CUNA, backed by a growing data bank of CU costs from the Target breach, hopes to paint a clear picture to lawmakers of the data compromise's impact on CUs.
In late December CUNA introduced a data collection website where credit unions can keep a tally of their costs from the Target breach.
"Congress will be looking into this [data breach] in the next few months," says CUNA Chief Economist Bill Hampel. "When they ask us, 'What has been the effect on credit unions?' we will be able to tell them using nice, strong, rigorously collected data."
To that end, Sen. Patrick Leahy (D-Vt.), chairman of the Senate Judiciary Committee, reintroduced a data privacy bill last week and said on the Senate floor that the issue would be discussed in a committee hearing early this session.

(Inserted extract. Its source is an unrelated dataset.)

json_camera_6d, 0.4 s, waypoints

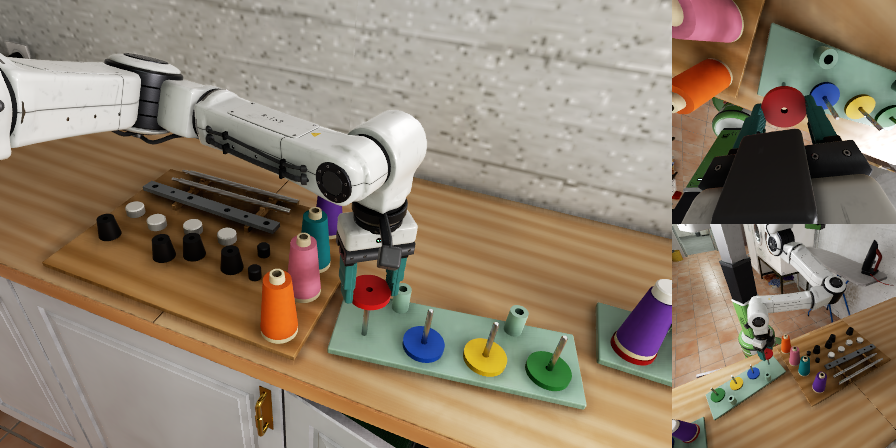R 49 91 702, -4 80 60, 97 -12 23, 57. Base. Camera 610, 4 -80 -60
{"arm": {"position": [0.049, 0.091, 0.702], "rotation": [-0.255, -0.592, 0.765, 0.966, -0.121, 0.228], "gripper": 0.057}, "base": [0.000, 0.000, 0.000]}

Meanwhile, Senate Homeland Security and Government Affairs Committee Chairman Sen. Tom Carper (D-Del.), plans to reintroduce a measure to place retailers under some of the same data security requirements now followed by financial institutions.
Leahy's bill includes a provision to establish criminal penalties for willfully concealing a security breach of personal data when it causes economic damage to consumers.
Sens. Al Franken (D-Minn.), Chuck Schumer (D-N.Y.) and Richard Blumenthal (D-Conn) are cosponsors of the Leahy bill.